Total truce while daddy was bottle feeding and burping her of course. And they had a nice little five minute play time on the mat before she decompensated again mid-afternoon. 

I asked him if he was ready to be a stay-at-home dad yet! He demurred. But, well, the point is, there's kind of a skill here I think that goes beyond having boobs. And I'm kind of marveling that I've somehow built that up. Because if she'd thrown this stuff at me a few weeks ago, I'd have been lost at a sea of baby tears. But I really am starting to have this feel of her different cries and her daily rhythms. Meaning it's time for them to all mix up and throw us into chaos. 

And yes, I know that kids go back and forth on their preference for various parents.

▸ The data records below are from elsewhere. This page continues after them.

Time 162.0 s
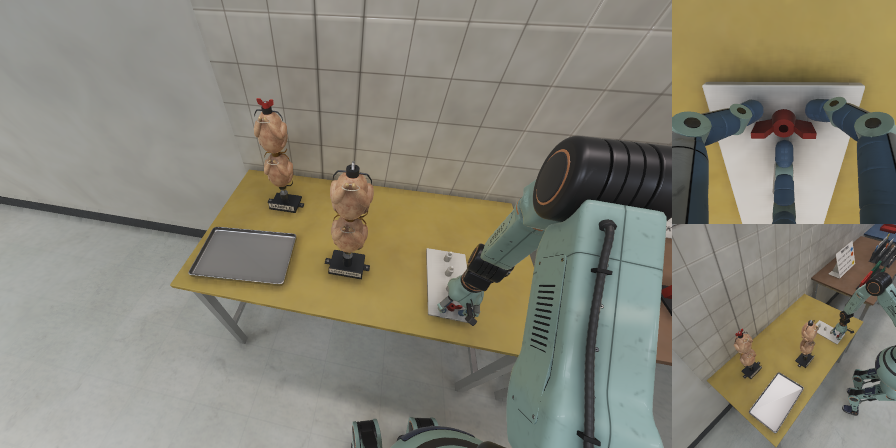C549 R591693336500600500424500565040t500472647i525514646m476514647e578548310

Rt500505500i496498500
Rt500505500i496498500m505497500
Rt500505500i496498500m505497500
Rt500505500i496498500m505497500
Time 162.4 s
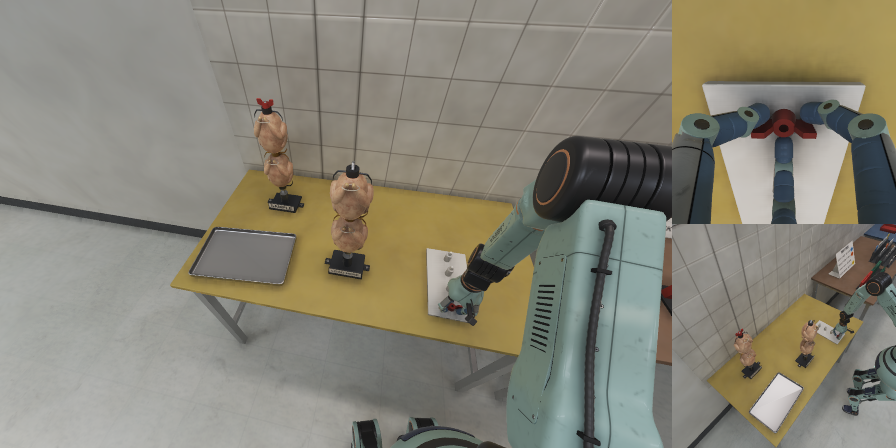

I don't even think we've actually hit attachment per se, as much as a preference for a couple of subtle tricks I've learned and can't quite pass on. So I won't get too cocky. But after a few weeks of "well, maybe I could just try... I mean, it probably won't work, but hey..." and "want me to take a shift? Sure it won't make a difference but..." I'm just going to go ahead and pat myself on the back a bit and feel a little more ownership over the term MOMMY. 

Her daddy is such a trooper, though. Just keeps trying new things and selectively taking direction (he still wants to figure out his way, and that's fair) and wanting her back, despite the obvious frustration. Ok, either that's love or his famously bad memory. But I'm going with love..

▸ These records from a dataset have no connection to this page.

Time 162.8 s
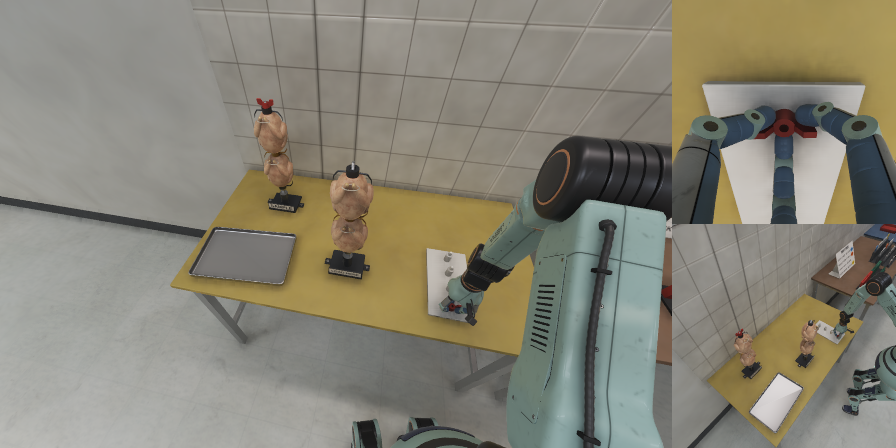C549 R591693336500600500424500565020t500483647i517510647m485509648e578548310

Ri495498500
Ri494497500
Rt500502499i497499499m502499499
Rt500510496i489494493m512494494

 She's a lucky baby. And mommy knows it enough to dig her nails into the couch and let them figure it as long as she can stand it. Although she may still feel a little ambivalent about the fact that daddy will still wind up with the cute playful moments, because mommy really feels compelled to rush into the breech of an unmade home and accomplish anything (like, say, eating) in the few quiet moments. But that is kind of her call. 

And while she's a lucky baby, I'll tempt the fates and say she's also pretty lucky to have me in my full scale mommening. I'd pat myself on the back, but that is really hard when she's passed out in the boba, head thrown back and bobbing like it is.